The central channel, the shushumna opens most easily when there is a balance in the other two channels; the ida and pingala which respectively correspond to the feminine and masculine energies.  Our bodies are structured in duality, the masculine and feminine aspects opposite and complementary; dancing with each other acting out the drama of incompleteness seeking completion.  This is the Cosmic Play and tantra is the interweaving of the male and female, the active and receptive energies to return to the comic unity vibrating as one. In Hindu mythology the male aspect is Shiva, who dwells in the crown chakra near the top of the head and the female aspect is Shakti, sleeping near the base chakra at the base of the spine, symbolised as a serpent, Kundalini.  Shakti has to be awakened, journey up the shushumna (near the spine) and be reunited with Shiva to live in transcendent bliss. This can only happen when the Kundalini is awakened and shushumna opened through a balancing of ida and pingala. Only through woman can a man be enlightened as she is the dynamic principle. In tantra women lead, women initiate. Also only when male and female principles are in balance can this happen.


This balancing can only happen when there is a mutual respect for the male and female principles and this is an internal process for each person as much as it is an external one in relationships. In Tibetan Buddhist tantra, much of it connected to the monastic traditions and performed by monks or nuns it is usual to focus, using visualisations, on the internal balancing of these energies. For those of us not committed to the celibate path; it involves the more difficult task of taking it in to relationships.  Of course we have been wounded in relationships which is why the healing aspects of tantra with an affirming model of relationship is so important.


Part of the problem is that we live in a culture which worships achievement, prestige, wealth and male energy. This has led women who are struggling for recognition to act in a masculine way disconnecting from the power of their female energy. The power of the feminine is not acknowledged and unconsciously feared. Our culture is out of balance. Finding a balance between your inner Shiva and your inner Shakti is not only personally healing but what our culture needs. This balance comes from expanding to master both energies so that we can use them appropriately. Generally in situations of abuse the expansion of energies which would allow the victim to find the masculine quality of assertion, setting boundaries are precisely what is not allowed. Fear causes us to either contract or to become emotionally and psychically absent; effectively the same thing as not expanding into our full energy space which would allow the appropriate qualities to be embraced and used.

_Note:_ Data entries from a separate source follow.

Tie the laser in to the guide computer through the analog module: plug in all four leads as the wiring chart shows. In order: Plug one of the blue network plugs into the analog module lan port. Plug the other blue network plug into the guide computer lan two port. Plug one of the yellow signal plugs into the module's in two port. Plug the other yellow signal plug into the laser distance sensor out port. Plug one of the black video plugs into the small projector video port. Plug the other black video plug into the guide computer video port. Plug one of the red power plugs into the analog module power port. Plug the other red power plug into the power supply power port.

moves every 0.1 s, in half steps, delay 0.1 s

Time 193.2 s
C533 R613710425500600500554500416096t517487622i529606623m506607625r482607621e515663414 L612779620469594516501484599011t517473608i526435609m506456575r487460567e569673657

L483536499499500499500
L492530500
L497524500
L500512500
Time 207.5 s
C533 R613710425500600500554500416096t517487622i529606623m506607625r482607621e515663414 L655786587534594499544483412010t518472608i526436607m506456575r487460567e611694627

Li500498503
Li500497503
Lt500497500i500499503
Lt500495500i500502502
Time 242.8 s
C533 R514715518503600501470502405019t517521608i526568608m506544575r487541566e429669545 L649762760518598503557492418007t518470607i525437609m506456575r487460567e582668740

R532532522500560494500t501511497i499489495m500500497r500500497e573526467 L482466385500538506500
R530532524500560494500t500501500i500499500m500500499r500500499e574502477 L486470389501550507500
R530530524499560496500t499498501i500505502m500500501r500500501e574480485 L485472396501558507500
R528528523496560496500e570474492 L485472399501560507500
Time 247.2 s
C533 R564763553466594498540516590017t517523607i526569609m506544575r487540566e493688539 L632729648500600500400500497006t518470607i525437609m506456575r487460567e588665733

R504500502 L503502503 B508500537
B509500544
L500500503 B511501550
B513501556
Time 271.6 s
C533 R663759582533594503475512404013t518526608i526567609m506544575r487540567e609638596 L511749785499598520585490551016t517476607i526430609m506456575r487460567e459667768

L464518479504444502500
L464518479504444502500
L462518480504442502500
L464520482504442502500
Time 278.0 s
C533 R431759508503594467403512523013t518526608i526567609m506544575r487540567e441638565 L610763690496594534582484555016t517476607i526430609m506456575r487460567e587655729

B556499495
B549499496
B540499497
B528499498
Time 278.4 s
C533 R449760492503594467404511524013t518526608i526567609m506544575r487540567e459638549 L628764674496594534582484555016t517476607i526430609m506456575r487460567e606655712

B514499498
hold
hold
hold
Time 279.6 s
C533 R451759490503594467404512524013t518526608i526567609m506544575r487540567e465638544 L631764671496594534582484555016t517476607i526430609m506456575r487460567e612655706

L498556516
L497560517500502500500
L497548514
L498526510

In Tibetan tantra there are many images and stories of deities. They are drawn on tankas, the cloth wall pictures hung with ribbon, and celebrated in songs and verses. The importance of them is simply that they represent energies which we can embody. In our culture there are not many powerful any dynamic images of women. For example there is Pithesvari more commonly known as the Red Tara in which the female Buddha appears as red, wrathful, with eight arms and four faces, dancing in a ring of flames, ornamented with human bones and with loosely flowing hair.  One of her epithets is Glorious Queen of Bliss and Joy. Beneath the ferocious exterior she is blissful, wise and tender. There are visualisation practices and mantras associated with the Red Tara. Such practices can help heal and can empower by reminding the practitioner of the range of female energies beyond the gentle loving image of Mary.